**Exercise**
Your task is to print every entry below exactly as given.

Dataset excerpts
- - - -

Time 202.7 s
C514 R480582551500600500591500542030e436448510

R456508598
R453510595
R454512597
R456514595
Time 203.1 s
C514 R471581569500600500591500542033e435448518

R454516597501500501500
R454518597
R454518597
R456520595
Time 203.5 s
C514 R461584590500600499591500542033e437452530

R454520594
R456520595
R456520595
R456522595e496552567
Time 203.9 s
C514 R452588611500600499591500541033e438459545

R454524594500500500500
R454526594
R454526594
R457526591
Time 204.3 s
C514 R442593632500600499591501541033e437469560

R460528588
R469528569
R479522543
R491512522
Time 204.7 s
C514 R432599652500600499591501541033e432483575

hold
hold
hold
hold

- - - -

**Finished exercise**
Time 202.7 s
C514 R480582551500600500591500542030e436448510

R456508598
R453510595
R454512597
R456514595
Time 203.1 s
C514 R471581569500600500591500542033e435448518

R454516597501500501500
R454518597
R454518597
R456520595
Time 203.5 s
C514 R461584590500600499591500542033e437452530

R454520594
R456520595
R456520595
R456522595e496552567
Time 203.9 s
C514 R452588611500600499591500541033e438459545

R454524594500500500500
R454526594
R454526594
R457526591
Time 204.3 s
C514 R442593632500600499591501541033e437469560

R460528588
R469528569
R479522543
R491512522
Time 204.7 s
C514 R432599652500600499591501541033e432483575

hold
hold
hold
hold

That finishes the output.